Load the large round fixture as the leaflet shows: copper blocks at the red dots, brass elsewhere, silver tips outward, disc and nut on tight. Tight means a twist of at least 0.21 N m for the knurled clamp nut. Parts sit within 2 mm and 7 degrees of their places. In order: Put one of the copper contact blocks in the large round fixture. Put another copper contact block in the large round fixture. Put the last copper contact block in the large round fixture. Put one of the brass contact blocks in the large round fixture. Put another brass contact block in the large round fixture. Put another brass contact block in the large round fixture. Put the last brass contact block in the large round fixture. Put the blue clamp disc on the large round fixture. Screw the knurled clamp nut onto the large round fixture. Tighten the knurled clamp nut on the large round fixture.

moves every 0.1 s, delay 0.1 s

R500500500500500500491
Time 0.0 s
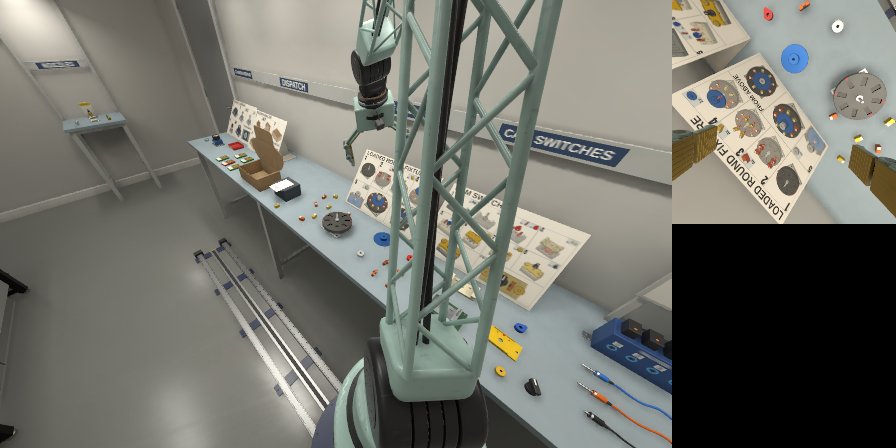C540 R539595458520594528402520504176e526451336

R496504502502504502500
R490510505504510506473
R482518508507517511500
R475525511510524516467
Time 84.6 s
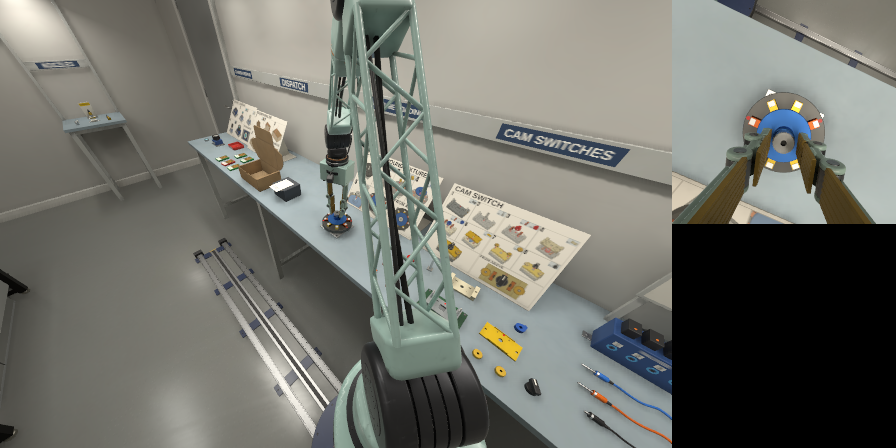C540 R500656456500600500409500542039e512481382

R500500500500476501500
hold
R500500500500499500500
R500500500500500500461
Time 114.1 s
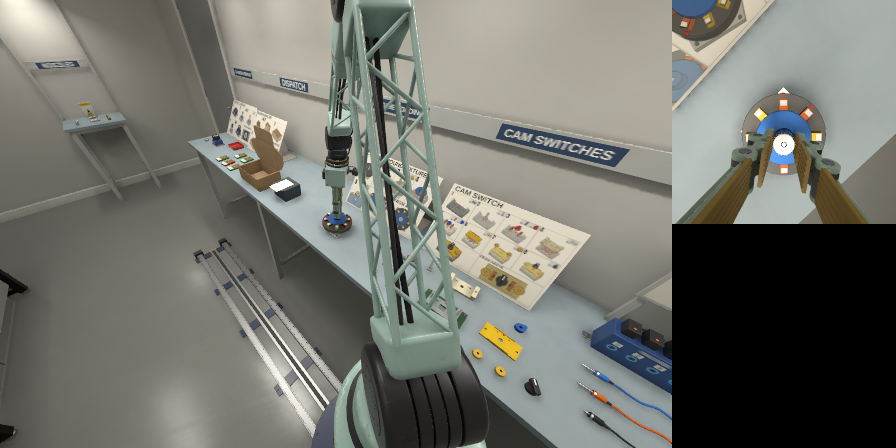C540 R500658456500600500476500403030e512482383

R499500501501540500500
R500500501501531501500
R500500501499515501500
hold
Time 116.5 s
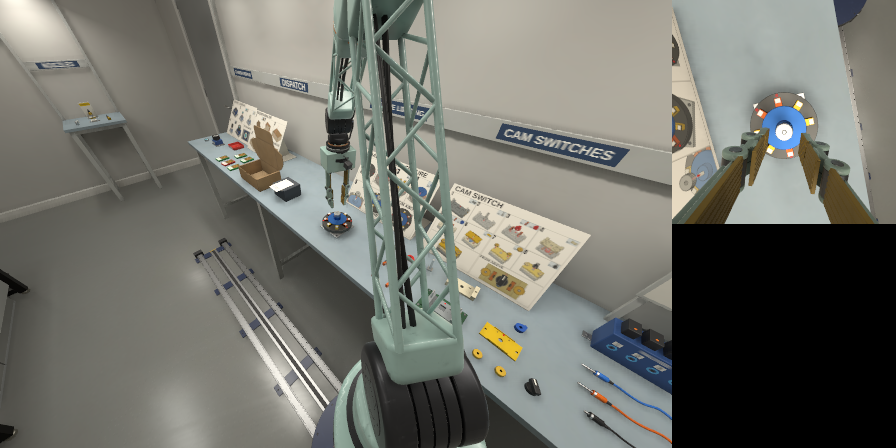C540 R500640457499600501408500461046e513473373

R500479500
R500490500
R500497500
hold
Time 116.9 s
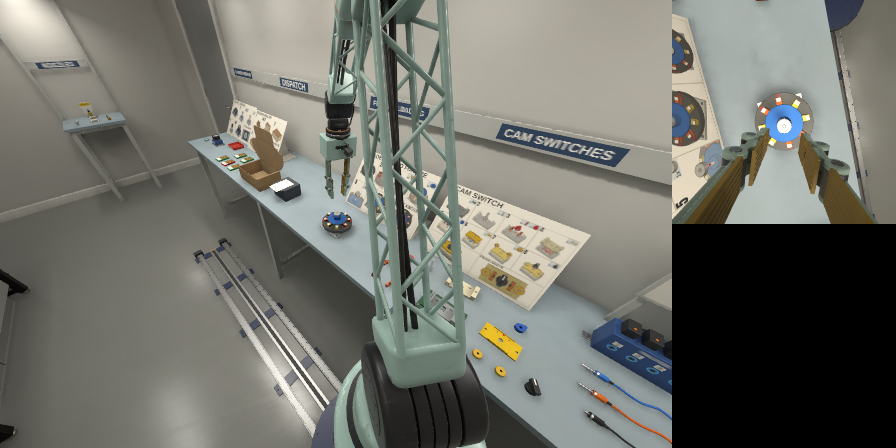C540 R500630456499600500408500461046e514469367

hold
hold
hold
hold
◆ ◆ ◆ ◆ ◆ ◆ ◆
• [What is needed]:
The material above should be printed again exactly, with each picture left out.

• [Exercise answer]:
Load the large round fixture as the leaflet shows: copper blocks at the red dots, brass elsewhere, silver tips outward, disc and nut on tight. Tight means a twist of at least 0.21 N m for the knurled clamp nut. Parts sit within 2 mm and 7 degrees of their places. In order: Put one of the copper contact blocks in the large round fixture. Put another copper contact block in the large round fixture. Put the last copper contact block in the large round fixture. Put one of the brass contact blocks in the large round fixture. Put another brass contact block in the large round fixture. Put another brass contact block in the large round fixture. Put the last brass contact block in the large round fixture. Put the blue clamp disc on the large round fixture. Screw the knurled clamp nut onto the large round fixture. Tighten the knurled clamp nut on the large round fixture.

moves every 0.1 s, delay 0.1 s

R500500500500500500491
Time 0.0 s
C540 R539595458520594528402520504176e526451336

R496504502502504502500
R490510505504510506473
R482518508507517511500
R475525511510524516467
Time 84.6 s
C540 R500656456500600500409500542039e512481382

R500500500500476501500
hold
R500500500500499500500
R500500500500500500461
Time 114.1 s
C540 R500658456500600500476500403030e512482383

R499500501501540500500
R500500501501531501500
R500500501499515501500
hold
Time 116.5 s
C540 R500640457499600501408500461046e513473373

R500479500
R500490500
R500497500
hold
Time 116.9 s
C540 R500630456499600500408500461046e514469367

hold
hold
hold
hold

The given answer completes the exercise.